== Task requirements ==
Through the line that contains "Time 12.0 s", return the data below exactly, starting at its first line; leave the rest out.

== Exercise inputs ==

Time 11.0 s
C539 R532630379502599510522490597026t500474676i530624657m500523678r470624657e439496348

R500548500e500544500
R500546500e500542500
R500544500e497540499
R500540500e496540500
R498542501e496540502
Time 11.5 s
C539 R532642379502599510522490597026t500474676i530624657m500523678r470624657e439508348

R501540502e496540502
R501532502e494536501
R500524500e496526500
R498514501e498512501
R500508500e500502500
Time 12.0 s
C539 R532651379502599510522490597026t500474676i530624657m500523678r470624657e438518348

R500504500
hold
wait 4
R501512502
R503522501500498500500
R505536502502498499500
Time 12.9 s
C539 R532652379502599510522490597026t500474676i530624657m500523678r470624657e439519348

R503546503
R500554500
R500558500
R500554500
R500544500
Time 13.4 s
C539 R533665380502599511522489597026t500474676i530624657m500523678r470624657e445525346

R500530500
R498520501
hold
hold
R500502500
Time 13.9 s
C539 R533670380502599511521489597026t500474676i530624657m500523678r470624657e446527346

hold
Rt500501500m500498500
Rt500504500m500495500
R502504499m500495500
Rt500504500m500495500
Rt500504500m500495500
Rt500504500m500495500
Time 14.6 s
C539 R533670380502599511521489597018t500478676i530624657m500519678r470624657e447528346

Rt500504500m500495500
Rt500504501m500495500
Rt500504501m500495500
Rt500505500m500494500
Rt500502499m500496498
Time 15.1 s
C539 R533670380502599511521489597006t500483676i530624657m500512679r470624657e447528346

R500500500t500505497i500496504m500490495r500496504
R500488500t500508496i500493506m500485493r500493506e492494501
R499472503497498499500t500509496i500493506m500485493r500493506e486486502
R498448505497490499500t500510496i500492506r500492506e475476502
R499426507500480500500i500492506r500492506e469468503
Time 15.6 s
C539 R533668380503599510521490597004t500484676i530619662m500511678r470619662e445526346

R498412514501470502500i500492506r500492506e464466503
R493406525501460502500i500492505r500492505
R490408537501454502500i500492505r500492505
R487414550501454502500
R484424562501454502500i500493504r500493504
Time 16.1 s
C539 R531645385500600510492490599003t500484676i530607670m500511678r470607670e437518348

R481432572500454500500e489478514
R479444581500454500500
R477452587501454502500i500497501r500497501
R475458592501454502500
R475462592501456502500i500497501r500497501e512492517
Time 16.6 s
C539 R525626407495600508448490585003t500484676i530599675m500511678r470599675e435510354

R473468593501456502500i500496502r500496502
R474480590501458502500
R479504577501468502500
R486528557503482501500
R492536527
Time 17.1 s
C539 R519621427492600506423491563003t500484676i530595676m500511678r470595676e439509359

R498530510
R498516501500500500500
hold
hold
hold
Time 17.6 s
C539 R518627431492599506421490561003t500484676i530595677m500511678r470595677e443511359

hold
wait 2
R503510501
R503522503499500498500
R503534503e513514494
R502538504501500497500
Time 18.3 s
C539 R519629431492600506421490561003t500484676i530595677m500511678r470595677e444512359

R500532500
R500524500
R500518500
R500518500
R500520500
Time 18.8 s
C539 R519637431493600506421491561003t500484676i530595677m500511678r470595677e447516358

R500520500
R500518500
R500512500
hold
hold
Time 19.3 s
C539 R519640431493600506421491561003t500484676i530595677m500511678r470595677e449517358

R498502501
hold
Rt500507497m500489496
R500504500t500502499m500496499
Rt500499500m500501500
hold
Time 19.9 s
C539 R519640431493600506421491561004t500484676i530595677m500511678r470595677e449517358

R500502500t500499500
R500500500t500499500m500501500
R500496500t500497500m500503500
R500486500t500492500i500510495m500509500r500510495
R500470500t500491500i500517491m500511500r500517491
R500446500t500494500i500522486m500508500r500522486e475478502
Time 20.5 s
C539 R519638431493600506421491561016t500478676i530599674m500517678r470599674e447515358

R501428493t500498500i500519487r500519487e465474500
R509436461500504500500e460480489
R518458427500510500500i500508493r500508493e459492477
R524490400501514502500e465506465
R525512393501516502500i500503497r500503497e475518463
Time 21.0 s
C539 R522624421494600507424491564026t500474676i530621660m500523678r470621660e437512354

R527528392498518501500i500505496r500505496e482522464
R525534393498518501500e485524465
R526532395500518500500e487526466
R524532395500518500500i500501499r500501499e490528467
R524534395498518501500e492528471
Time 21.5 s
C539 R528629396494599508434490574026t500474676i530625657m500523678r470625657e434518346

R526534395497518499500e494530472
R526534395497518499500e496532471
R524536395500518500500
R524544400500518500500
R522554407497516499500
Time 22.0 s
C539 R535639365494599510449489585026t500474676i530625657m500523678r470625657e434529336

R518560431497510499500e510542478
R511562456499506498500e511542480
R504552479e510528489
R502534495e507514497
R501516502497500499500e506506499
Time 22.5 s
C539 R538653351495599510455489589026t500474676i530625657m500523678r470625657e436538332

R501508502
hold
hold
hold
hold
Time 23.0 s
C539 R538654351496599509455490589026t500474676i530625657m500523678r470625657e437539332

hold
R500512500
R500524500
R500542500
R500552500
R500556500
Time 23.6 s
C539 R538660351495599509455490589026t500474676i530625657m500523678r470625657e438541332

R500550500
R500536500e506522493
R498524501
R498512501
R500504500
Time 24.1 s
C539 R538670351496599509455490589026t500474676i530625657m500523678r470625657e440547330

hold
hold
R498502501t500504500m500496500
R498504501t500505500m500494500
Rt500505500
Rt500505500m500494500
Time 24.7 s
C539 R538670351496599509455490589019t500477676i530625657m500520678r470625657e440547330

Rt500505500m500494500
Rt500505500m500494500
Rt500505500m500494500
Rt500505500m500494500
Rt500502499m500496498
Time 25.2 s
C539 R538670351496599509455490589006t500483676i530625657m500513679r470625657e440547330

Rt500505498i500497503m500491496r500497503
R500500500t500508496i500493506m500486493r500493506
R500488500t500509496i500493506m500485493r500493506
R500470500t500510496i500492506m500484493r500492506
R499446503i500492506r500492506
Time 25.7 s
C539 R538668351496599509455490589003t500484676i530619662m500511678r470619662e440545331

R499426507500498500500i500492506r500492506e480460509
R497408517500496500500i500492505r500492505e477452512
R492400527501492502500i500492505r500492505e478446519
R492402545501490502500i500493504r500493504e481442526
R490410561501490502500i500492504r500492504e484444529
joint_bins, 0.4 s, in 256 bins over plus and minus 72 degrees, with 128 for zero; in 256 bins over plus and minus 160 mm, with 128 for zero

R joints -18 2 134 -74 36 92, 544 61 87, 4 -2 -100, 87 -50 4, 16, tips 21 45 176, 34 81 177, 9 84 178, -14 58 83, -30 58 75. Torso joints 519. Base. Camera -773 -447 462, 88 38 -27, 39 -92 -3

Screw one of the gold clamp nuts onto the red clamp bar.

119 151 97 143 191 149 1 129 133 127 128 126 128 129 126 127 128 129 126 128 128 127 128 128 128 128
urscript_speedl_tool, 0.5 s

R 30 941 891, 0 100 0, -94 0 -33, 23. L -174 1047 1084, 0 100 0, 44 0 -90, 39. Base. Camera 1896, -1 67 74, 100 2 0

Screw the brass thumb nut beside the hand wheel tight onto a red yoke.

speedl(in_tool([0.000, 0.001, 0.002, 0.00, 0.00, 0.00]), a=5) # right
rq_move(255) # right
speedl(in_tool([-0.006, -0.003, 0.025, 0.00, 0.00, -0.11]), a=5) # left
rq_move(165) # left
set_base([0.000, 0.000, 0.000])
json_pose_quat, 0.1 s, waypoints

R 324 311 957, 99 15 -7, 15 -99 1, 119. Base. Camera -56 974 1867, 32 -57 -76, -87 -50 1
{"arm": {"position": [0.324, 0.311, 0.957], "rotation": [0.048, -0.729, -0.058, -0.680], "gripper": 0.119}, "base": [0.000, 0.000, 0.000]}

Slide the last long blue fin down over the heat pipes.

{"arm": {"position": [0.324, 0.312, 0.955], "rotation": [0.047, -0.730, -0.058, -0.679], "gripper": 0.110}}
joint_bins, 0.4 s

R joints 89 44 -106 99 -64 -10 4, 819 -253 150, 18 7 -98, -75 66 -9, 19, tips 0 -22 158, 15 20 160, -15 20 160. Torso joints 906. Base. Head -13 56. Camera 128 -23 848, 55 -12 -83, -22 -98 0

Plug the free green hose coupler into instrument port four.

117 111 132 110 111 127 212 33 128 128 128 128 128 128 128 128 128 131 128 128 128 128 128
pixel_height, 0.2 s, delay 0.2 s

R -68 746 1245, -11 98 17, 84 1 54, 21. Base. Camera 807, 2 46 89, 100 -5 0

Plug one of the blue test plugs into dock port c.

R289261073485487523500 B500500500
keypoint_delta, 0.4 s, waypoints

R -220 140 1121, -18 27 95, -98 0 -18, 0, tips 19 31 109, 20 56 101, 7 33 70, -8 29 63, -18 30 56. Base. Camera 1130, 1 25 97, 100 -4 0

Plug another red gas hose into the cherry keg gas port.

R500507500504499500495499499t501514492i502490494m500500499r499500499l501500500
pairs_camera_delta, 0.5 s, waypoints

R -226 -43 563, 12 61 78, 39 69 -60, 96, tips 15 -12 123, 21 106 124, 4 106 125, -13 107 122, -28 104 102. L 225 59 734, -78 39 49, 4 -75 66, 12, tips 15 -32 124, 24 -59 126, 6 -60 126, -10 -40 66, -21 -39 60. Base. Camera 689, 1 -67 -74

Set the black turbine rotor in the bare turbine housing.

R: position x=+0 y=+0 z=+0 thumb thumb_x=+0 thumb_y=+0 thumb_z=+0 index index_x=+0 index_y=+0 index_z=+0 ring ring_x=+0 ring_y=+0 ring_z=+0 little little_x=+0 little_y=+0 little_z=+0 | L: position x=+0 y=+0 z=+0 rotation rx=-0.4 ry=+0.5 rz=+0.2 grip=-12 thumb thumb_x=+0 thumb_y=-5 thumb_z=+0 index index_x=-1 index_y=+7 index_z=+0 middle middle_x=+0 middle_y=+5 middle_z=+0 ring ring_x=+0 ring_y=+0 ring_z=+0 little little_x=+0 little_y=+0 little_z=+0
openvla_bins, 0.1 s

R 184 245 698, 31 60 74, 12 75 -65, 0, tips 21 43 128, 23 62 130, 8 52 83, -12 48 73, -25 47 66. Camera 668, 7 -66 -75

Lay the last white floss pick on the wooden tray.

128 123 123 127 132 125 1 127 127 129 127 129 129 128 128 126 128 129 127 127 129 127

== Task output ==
Time 11.0 s
C539 R532630379502599510522490597026t500474676i530624657m500523678r470624657e439496348

R500548500e500544500
R500546500e500542500
R500544500e497540499
R500540500e496540500
R498542501e496540502
Time 11.5 s
C539 R532642379502599510522490597026t500474676i530624657m500523678r470624657e439508348

R501540502e496540502
R501532502e494536501
R500524500e496526500
R498514501e498512501
R500508500e500502500
Time 12.0 s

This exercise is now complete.